Uber, for its part, is best known for its cheap taxi rides. But if the firm is worth an estimated $68bn, it is in part because it owns the biggest pool of data about supply (drivers) and demand (passengers) for personal transportation. Similarly, for most people Tesla is a maker of fancy electric cars. But its latest models collect mountains of data, which allow the firm to optimize its self-driving algorithms and then update the software accordingly. By the end of last year, the firm had gathered 1.3bn miles-worth of driving data—orders of magnitude more than Waymo, Alphabet’s self-driving-car division.

Non-tech firms are trying to sink digital wells, too. GE, for instance, has developed an “operating system for the industrial internet”, called Predix, to help customers control their machinery. Predix is also a data-collection system: it pools data from devices it is connected to, mixes these with other data, and then trains algorithms that can help improve the operations of a power plant, when to maintain a jet engine before it breaks down and the like.

3. Data networking effect: More users of a service mean more data generated, which means better product, which means more users. Sometimes companies even uses users to train algorithm processing that data (ex: Facebook facial recognition)

Why do companies buy an entire data generating companies instead of trading their data in an open market?

1. Data is in constant streams of supply, each destroys the relevance of the others.

2. There are too many types of data it’s hard to determine pricing of it (an attempt to quantify it is called economics). Each stream of information is different, in terms of timeliness, for example, or how complete it may be. This lack of “fungibility”, in economic lingo, makes it difficult for buyers to find a specific set of data and to put a price on it: the value of each sort is hard to compare with other data. There is a disincentive to trade as each side will worry that it is getting the short end of the stick.

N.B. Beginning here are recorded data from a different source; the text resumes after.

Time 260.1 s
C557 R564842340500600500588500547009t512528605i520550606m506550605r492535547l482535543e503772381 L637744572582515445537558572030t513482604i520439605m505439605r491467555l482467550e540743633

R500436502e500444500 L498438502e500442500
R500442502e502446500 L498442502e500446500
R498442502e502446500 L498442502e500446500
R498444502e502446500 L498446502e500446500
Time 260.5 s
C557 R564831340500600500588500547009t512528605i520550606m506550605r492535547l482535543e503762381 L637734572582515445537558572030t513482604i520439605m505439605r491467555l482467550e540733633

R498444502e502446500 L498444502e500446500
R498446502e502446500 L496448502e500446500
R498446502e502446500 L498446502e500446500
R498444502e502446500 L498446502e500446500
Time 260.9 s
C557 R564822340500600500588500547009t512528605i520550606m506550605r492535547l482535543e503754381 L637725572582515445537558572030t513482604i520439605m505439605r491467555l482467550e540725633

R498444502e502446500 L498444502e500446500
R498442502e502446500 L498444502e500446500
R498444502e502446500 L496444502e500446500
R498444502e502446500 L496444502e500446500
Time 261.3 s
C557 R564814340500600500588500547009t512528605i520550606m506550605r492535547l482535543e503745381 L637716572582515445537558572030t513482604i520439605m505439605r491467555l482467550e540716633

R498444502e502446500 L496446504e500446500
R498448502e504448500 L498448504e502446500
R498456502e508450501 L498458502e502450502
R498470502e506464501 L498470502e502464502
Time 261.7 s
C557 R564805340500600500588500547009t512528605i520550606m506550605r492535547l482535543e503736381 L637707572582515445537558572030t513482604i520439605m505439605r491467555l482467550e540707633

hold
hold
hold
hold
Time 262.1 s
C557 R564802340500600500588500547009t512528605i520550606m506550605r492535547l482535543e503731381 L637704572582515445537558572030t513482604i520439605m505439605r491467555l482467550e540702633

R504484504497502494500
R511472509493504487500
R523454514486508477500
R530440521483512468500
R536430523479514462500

3. Data is non-rivalrous (can easily be copied) so it can be used for uses other than initially agreed. All sorts of “transaction costs” on markets—searching for information, negotiating deals, enforcing contracts and so on—make it simpler and more efficient simply to bring these activities in-house. Likewise, it is often more profitable to generate and use data inside a company than to buy and sell them on an open market.

Who owns data? Is it users, companies, or the government?

It’s legally and technically complicated. Users has learned helplessness. They don’t know how much their data is worth and are too lazy to find out since are already habituated with the current way of life. This further disincentivises firms from paying to other people’s data.

The three pillars of data regulation policies: Antitrust, privacy, and social equality. Ex: Facebook and WA merger suspected to happen because Facebook *knows*, via data, that WhatsApp will be their major rival in the future.

Gov policy: centralized pile of data; mandatory data sharing, increases privacy risks since it can leak.